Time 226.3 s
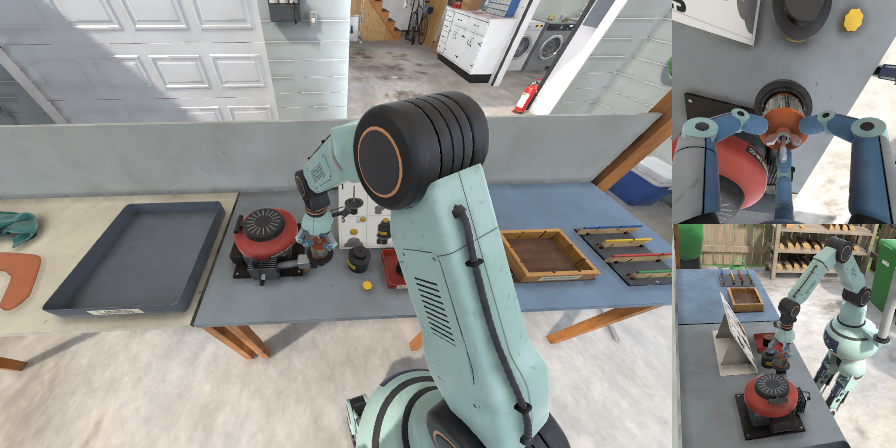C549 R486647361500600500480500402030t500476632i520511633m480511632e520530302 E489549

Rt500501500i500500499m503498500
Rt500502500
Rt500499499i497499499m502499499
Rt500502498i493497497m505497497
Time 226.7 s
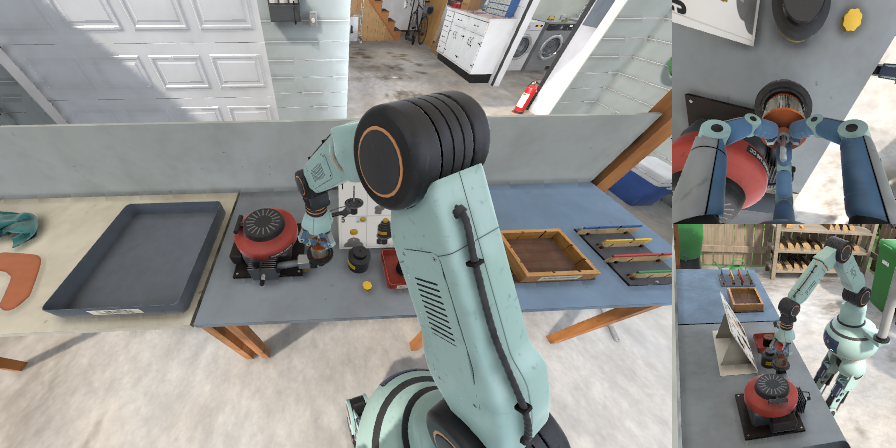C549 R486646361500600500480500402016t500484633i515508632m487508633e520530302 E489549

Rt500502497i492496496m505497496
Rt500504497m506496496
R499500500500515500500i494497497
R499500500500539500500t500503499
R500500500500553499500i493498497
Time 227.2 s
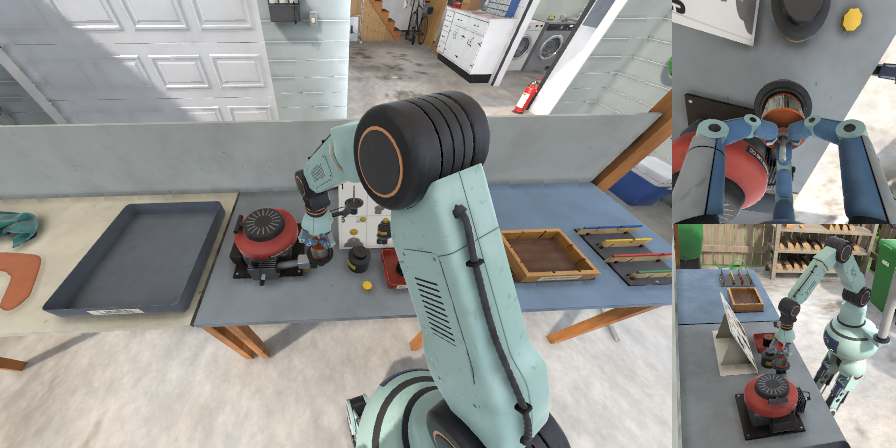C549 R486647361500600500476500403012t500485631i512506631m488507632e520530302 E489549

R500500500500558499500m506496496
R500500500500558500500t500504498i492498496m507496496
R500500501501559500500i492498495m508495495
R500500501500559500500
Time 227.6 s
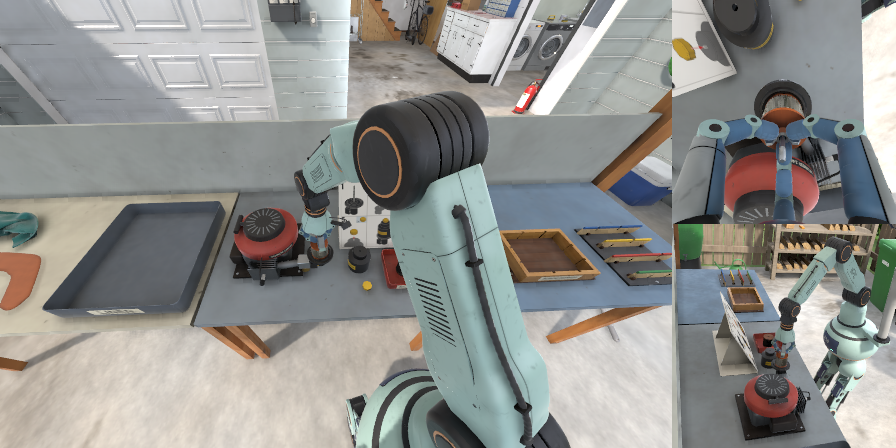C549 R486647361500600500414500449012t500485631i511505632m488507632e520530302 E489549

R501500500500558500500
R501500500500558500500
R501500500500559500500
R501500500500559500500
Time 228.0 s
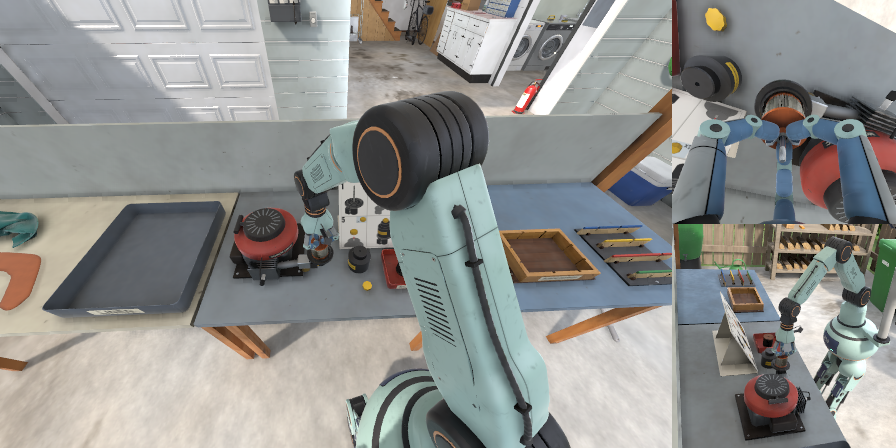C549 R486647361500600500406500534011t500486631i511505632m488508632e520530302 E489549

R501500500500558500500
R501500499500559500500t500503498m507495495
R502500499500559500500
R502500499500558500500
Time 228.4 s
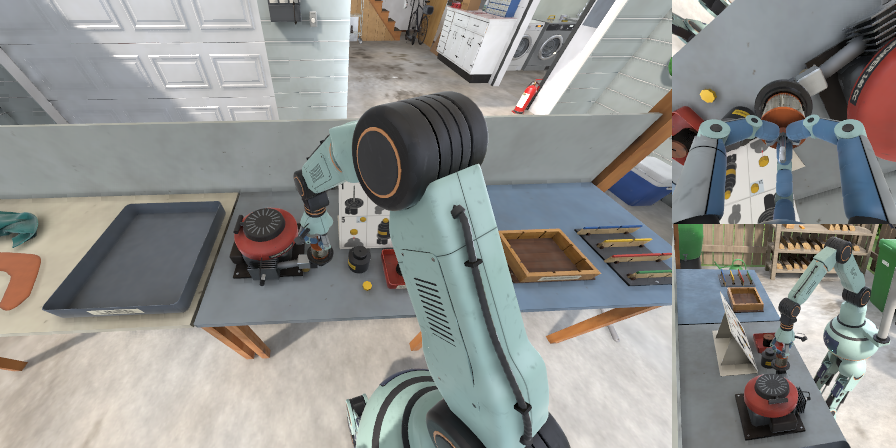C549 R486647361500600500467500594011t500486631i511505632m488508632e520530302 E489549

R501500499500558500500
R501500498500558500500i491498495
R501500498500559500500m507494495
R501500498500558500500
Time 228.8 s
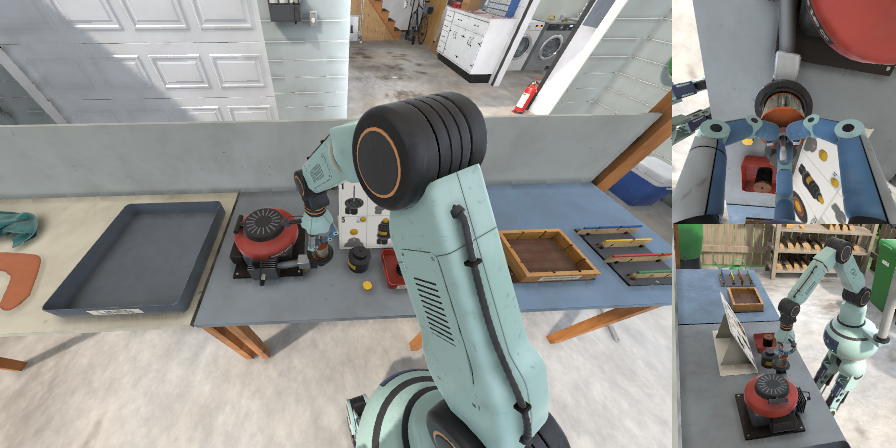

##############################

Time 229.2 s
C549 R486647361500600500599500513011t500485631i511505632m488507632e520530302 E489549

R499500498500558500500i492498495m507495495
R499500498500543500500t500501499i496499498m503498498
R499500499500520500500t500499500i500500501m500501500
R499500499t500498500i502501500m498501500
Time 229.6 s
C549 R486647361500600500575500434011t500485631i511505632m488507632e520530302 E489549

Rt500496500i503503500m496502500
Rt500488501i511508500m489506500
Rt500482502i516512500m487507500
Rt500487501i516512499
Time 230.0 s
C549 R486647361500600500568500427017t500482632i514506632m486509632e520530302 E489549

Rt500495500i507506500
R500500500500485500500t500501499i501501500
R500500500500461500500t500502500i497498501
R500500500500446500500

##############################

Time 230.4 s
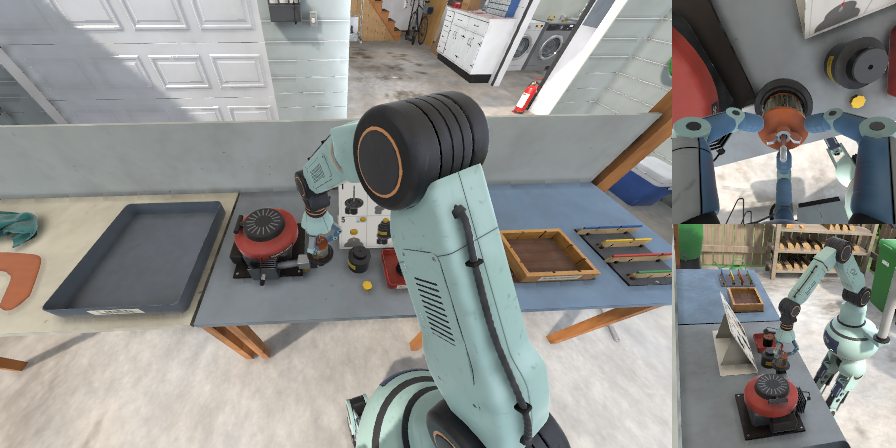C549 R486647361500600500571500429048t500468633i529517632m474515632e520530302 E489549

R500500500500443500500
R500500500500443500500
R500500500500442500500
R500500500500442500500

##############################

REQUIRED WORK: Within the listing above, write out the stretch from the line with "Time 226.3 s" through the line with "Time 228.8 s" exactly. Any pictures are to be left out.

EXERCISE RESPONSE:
Time 226.3 s
C549 R486647361500600500480500402030t500476632i520511633m480511632e520530302 E489549

Rt500501500i500500499m503498500
Rt500502500
Rt500499499i497499499m502499499
Rt500502498i493497497m505497497
Time 226.7 s
C549 R486646361500600500480500402016t500484633i515508632m487508633e520530302 E489549

Rt500502497i492496496m505497496
Rt500504497m506496496
R499500500500515500500i494497497
R499500500500539500500t500503499
R500500500500553499500i493498497
Time 227.2 s
C549 R486647361500600500476500403012t500485631i512506631m488507632e520530302 E489549

R500500500500558499500m506496496
R500500500500558500500t500504498i492498496m507496496
R500500501501559500500i492498495m508495495
R500500501500559500500
Time 227.6 s
C549 R486647361500600500414500449012t500485631i511505632m488507632e520530302 E489549

R501500500500558500500
R501500500500558500500
R501500500500559500500
R501500500500559500500
Time 228.0 s
C549 R486647361500600500406500534011t500486631i511505632m488508632e520530302 E489549

R501500500500558500500
R501500499500559500500t500503498m507495495
R502500499500559500500
R502500499500558500500
Time 228.4 s
C549 R486647361500600500467500594011t500486631i511505632m488508632e520530302 E489549

R501500499500558500500
R501500498500558500500i491498495
R501500498500559500500m507494495
R501500498500558500500
Time 228.8 s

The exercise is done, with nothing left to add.